Mes pensées sont embrouillées. Il y a un vacarme terrible autour de moi. J'entends les passants crier toutes sortes de choses :

« Est-ce qu'il est mort ? »

« Oh mon Dieu, oh mon Dieu ! Comment a-t-il fait ça ? »

« Et si jeune en plus... »

Cependant, à aucun moment, ne serait-ce que brièvement ou juste par un ou deux mots, l'un de ces badauds ne vient me voir pour me murmurer un encouragement. Personne ne s'approche pour me rassurer en me disant quelque chose comme :

« Bravo, mon gars, ce que tu as fait était époustouflant ! On est tous fiers de toi. »

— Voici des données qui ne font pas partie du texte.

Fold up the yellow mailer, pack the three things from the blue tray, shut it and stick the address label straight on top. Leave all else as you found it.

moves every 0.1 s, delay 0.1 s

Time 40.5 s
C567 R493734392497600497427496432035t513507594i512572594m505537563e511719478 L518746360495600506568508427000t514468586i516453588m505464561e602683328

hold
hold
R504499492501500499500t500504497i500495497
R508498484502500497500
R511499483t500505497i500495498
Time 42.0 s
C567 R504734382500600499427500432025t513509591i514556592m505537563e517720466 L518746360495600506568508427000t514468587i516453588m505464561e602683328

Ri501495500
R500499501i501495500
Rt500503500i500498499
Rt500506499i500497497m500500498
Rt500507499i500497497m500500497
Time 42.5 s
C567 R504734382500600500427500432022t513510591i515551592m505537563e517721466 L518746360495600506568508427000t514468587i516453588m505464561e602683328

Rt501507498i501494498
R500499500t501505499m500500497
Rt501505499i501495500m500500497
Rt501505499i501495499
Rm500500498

Non, au lieu de se montrer enthousiastes, ils ont l'air dégoûtés, effrayés, horrifiés. Je ne comprends pas la raison de toutes ces réactions négatives. Jamais je ne m'y serais attendu.

Ça me déprime. J'aimerais vraiment pouvoir regagner ma chambre et observer tout ça de loin. Regarder un autre adolescent réaliser cet exploit. Moi au moins, j'aurais été fier de lui. Oui, je donnerais n'importe quoi pour être quelque part ailleurs. Partout sauf sous le regard atterré de ces inconnus.

Voilà donc comment s'est achevé mon superbe dimanche. Je suis allongé sur un trottoir, meurtri et déprimé. La sirène des ambulances retentit au loin et, autour de moi, les gens s'affolent.